On June 22, 1807, the British 50 gun ship of the line Leopard1, blasted the United States frigate Chesapeake with multiple broadsides, wounding nearly a score of men and killing three.  Two of the wounded lost arms.  The National Intelligencer provides this account:

British Outrage. — We give the public the particulars of he following outrage on the American flag, under the influence of feelings, which we are certain, are in union with those entertained universally with our fellow-citizens; feelings which we cannot, which ought not to be suppressed.  We know not indeed that this savage outrage has a precedent in naval annals.

On Monday last the U.S. frigate Chesapeake, of 38 guns, left the capes, where they lay at anchor a British squadron consisting of three two deckers and one frigate of 38 guns.   As she passed this squadron, without molestations, one of the two deckers, the Leopard, put off, and went to sea before the Chesapeake.  when the latter came up with the Leopard, at the distance of about three leagues from the squadron, her commander, captain Humphries, hailed the Chesapeake, and said that he had a dispatch to deliver from the British commander in chief (meaning admiral Berkeley of the American station.)  Commodore Barron, supposing it was a dispatch for Europe, hove to, when captain Humphries sent on board of her a letter covering an order of admiral Berkeley, to take from the Chesapeake three men alleged to be deserters from the Melampus frigate, and designating them by name.  Commodore Barron replied by letter that no such men as named in admiral Berkeley’s order were on board, and added that hs crew could not be mustered for examination by any other officers than his own.  This answer was couched in terms of politeness.  It was no sooner received than a broad-side was discharged from the Leopard.  The crew of the Chesapeake at this time were not at quarters, considering the Leopard a friend, and commodore Barron not contemplating the possibility of danger so immediately after leaving the capes.  No other attempt was therefore made to fight her than the discharge of a few straggling guns, while the Leopard repeated three or four more broad sides; when the Chesapeake struck her colors, after having three men killed and eighteen wounded.

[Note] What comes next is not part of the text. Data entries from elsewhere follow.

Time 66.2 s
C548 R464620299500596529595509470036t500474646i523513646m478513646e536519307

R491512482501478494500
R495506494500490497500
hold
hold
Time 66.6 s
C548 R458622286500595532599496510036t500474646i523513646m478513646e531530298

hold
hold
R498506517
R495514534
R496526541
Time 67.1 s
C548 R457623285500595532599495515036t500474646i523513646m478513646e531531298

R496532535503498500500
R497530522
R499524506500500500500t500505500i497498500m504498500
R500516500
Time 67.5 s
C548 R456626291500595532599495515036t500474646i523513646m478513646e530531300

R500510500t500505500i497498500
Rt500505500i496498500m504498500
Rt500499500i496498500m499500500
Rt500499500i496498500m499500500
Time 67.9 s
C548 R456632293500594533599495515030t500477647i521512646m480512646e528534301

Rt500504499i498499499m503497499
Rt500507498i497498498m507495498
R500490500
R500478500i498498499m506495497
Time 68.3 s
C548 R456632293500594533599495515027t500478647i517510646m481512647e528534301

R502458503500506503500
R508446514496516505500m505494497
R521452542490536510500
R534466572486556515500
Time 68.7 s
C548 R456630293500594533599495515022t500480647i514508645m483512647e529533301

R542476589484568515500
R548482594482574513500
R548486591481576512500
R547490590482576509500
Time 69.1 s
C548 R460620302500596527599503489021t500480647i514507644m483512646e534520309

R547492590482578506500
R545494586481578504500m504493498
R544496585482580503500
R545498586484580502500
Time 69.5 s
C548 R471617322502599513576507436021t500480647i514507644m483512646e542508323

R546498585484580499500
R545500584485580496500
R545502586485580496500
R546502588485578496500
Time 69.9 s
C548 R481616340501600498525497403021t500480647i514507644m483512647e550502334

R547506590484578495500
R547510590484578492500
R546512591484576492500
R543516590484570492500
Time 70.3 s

A boat was then put off from the Leopard with an officer who demanded four men.  Commodore Barron said he considered the Chesapeake as a prize to the Leopard : — the captain of which vessel, said no — that his orders were to take out the men, which having executed, he had nothing further to do with her.  Thus dismissed she returned to Hampton Roads, where she now lies.  She received in her hull twenty-two round shot,  her foremast and mainmast were destroyed, her mizen-mast(sic) greatly injured, and her rigging and sails very much cut.

Of the wounded eight are considered dangerous, and two have lost an arm.  Commodore Barron suffered a contusion, received from a splinter which is not serious.  No other officer is wounded, excepting a midshipman Brown, and he but slightly.

Nothing evinces in more striking colors, the insolence of captain Humphries, that his immediate return after this outrage to the capes where he now lies with the other ships of the squadron.

Ignoring American protests, the men taken from the Chesapeake were tried in Halifax in August 1807.  Of the four men, only one was British-born, the others were Americans who had served in the British navy. The English deserter, Jenkin Ratford, was tried and hanged from the yardarm of a ship. The Americans, were sentenced to 500 lashes and prison, although they were later returned with some ceremony, a few years later, to the Chesapeake.  On July 2, President Jefferson signed an official decree ordering all British ships from American waters, although he was powerless to enforce it.  In October of 1807 King George III issued an order to step up the impressment of British sailors, while President Jefferson issued an embargo of all British Trade in December of the same year.

1The Leopard appears in several Patrick O’Brian novels, most notably in Desolation Island, in which there is a fictitious exchange in the Antarctic between and American whaler and Leopard.  It is from this book that this post gets its title.